Sudarmanto kemudian mengecek orang yang diduga mencuri sawit tersebut. Setelah dicek, korban ternyata adalah IU, yang merupakan adik iparnya.
Dia pun mendatangi Klinik Asia Medika Tandam. Setibanya di sana, keluarga menemukan korban telah meninggal dunia dengan kondisi tubuh lebam-lebam.
Merasa curiga, pihak keluarga membawa jasad korban ke RS Djoelham Binjai untuk diautopsi. Namun, setibanya di sana, pihak rumah sakit meminta surat resmi dari pihak kepolisian untuk permintaan autopsi itu.
Alhasil, pihak keluarga membawa jasad korban ke Polsek Hamparan Perak sekaligus membuat laporan. Pada akhirnya, jasad korban dibawa ke RS Bhayangkara TK II Medan untuk diautopsi.
“Sekitar pukul pukul 07.30 WIB, kita bawa ke RS Bhayangkara untuk melakukan autopsi. Sampai RS Bhayangkara sekitar pukul 09.30 WIB. Kita langsung ke ruang jenazah. Di situ sampai dengan selesai autopsi,” sebutnya.
Autopsi selesai dilakukan pada Selasa sore harinya. Setelah autopsi, pihak keluarga membawa jasad korban ke rumah duka untuk dimakamkan.
Sudarmanto mengatakan bahwa sebelum kejadian itu, korban memang tengah keluar rumah. Namun, pihak keluarga tidak mengetahui ke mana korban pergi.
Belakangan, baru diketahui kalau korban telah meninggal dunia usai diduga kepergok mencuri sawit. Berdasarkan informasi yang diterimanya, korban awalnya dipergoki oleh para petugas keamanan di tempat agen sawit.
Setelah itu, korban dibawa ke salah satu tempat yang tak jauh dari lokasi dan dianiaya. Kemudian, petugas keamanan membawa korban ke klinik.

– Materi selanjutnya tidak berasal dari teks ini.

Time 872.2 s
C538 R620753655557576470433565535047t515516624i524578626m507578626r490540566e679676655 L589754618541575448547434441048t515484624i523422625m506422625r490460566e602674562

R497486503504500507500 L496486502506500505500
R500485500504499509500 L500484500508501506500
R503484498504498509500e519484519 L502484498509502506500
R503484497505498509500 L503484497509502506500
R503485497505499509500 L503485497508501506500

“(Pengeroyokan) di luar perkebunan, tepatnya di perkampungan. Mereka (pelaku) menunggu di agen sawit, di dekat situlah dipukuli. Pihak klinik bilang begitu sampai korban sudah meninggal,” ujarnya.
Pihak keluarga berharap kematian korban bisa diusut petugas kepolisian. Sudarmanto juga menyesalkan perbuatan para terduga pelaku yang menganiaya adik iparnya hingga tewas.
“Kami minta keadilan terhadap kasus ini. Kami mengakui korban bersalah, tapi kok mesti sampai menghilangkan nyawa?, kenapa tidak dilaporkan pihak berwajib?. Kita kan tidak boleh untuk main hakim sendiri,” sebut Sudarmanto.
Berdasarkan keterangan saksi, korban diduga dikeroyok sekitar 6 orang petugas pengamanan perkebunan yang ada di wilayah tersebut.